Canada Day: A celebration of love, thanksgiving, fellowship and peace of the people

The first of July, each year, is a special milestone for every resident of Canada, whether he is part of the indigenous Indian communities, whether he belongs to communities of English-speaking and French-speaking Canadians, or is a member of the communities of the great human mosaic that adorns and is part of the great, liberal state administration of North America.

Canada is a country of citizens of many nationalities, many human families, different religions as well as on the streets of our cities are heard all the languages spoken in every place and corner of the planet.

Canada is a new and modern cultural community with the participation of its citizens, as a country, building a new cultural map, while respecting and maintaining good relations with all human communities on earth.

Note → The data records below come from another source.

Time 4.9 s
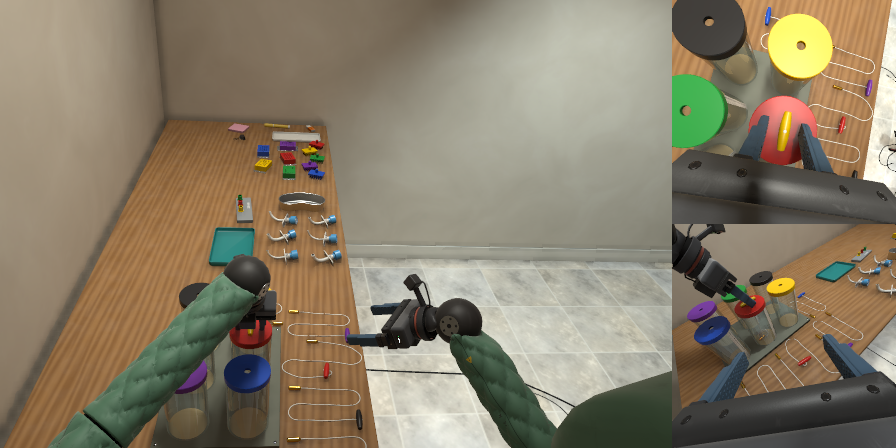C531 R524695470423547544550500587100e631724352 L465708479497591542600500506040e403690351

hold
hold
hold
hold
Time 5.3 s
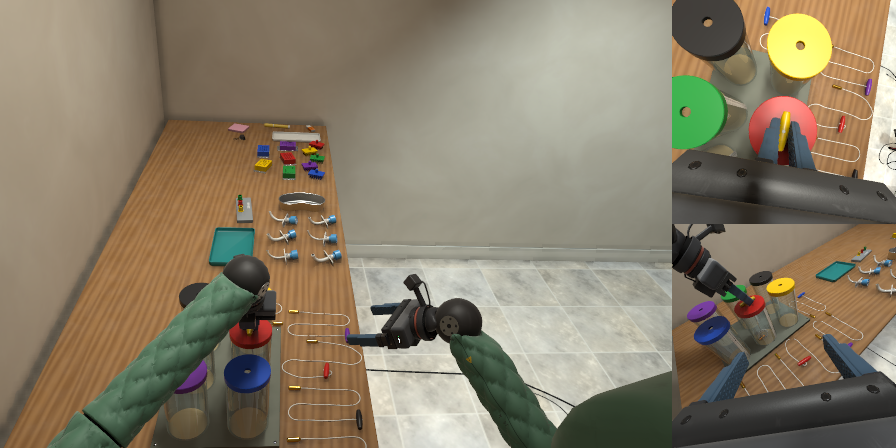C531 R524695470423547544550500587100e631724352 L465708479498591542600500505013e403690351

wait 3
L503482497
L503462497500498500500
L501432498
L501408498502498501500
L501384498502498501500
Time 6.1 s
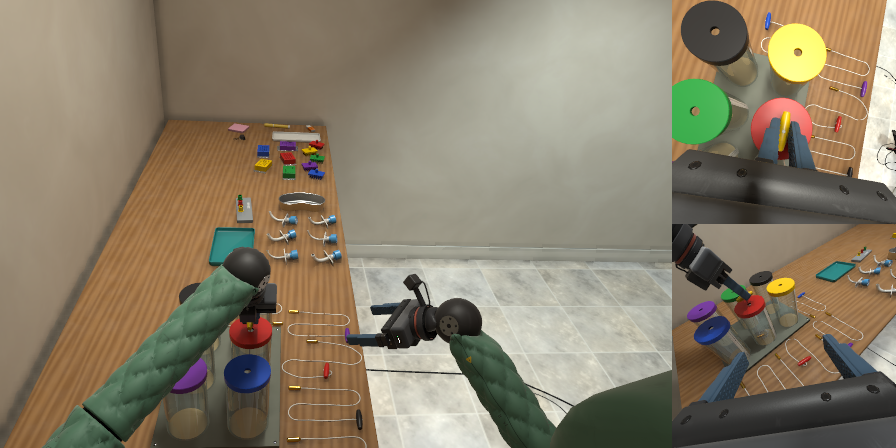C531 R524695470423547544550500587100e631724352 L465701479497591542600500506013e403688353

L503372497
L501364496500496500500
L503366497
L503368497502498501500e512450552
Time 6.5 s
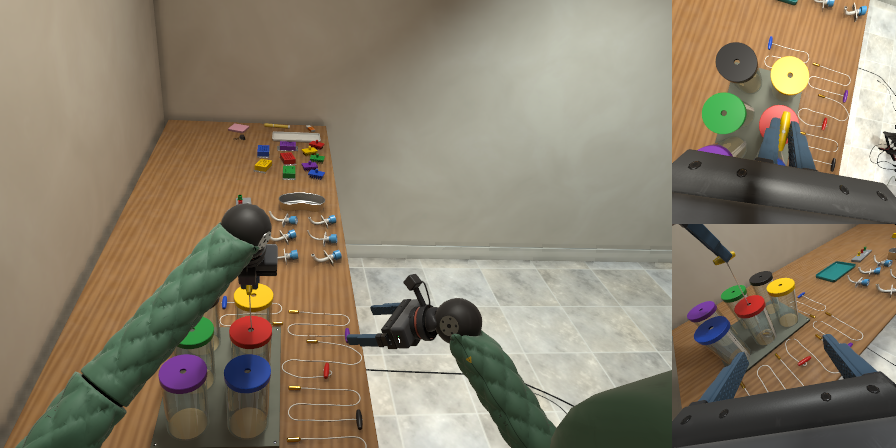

As it is not the norm of any modern culture, respect for and freedom of religion, democracy and international law form the basis of Canadian cultural construction.
Religious freedom is a powerful pillar of Canadian democracy, when a sanctuary is attacked maliciously by extremist elements who oppose the principles of democracy, then the law intervenes to enforce order and peace in the region.
For those of us who live and work in this vast country, it is well known that our political system is based on the principles of democracy and respect for all citizens. This democratic system embraces us all with the assurance of respect for individual and personal freedoms.

In this country of the American north, every citizen feels the privilege of security, this includes the way of life of his own preference, the assurance of food for him and his family members and a place where he can house his family, but beyond that he enjoys the great privileges of the Canadian way of life.

As a nation we believe that the personality of every citizen is a sacred affair, our respect for it is the ultimate law. There are no groups of citizens or communities in our society that are marginalised because of particularities in the way of thinking or even the way of life.

The family continues to remain the social base of our communities and we are doing everything possible to preserve it as a foundation on which our democracy rests.

Our communities in no way excludes from society extreme members of left-wing or even right-wing ideologies, disruptive movements or followers of political theories, which go beyond any expression of democratic meditation. It is only in such cases that Canadian society shows tolerance without any reaction, since, of course, the state and the laws of the state are respected.

Respect for and protection of freedom of the press distinguishes the country. Each language community has the opportunity to learn about news and developments in its mother tongue, as long as it has the necessary conditions and people who know about journalism. Moreover, Canadian governments, within the framework of equal treatment, encourage similar efforts with financial support.

By referring to freedom of the press, we do not mean publications that are only interested in their own interests and have as their sole measure the abuse of the truth, the dissemination of false news and prejudice towards the administration and social groups.

This is Canada that today we celebrate with peaceful joys and gatherings, with excursions and speeches by citizens of all the language and cultural communities of the country together and with respect to the communities of our indigenous fellow citizens.

Of all of us here in the community of the country’s Council of Editors of the National Minorities, one is the wish to live thousands of years O Canada and remain a shining star of peace, fellowship of peoples, and humanity.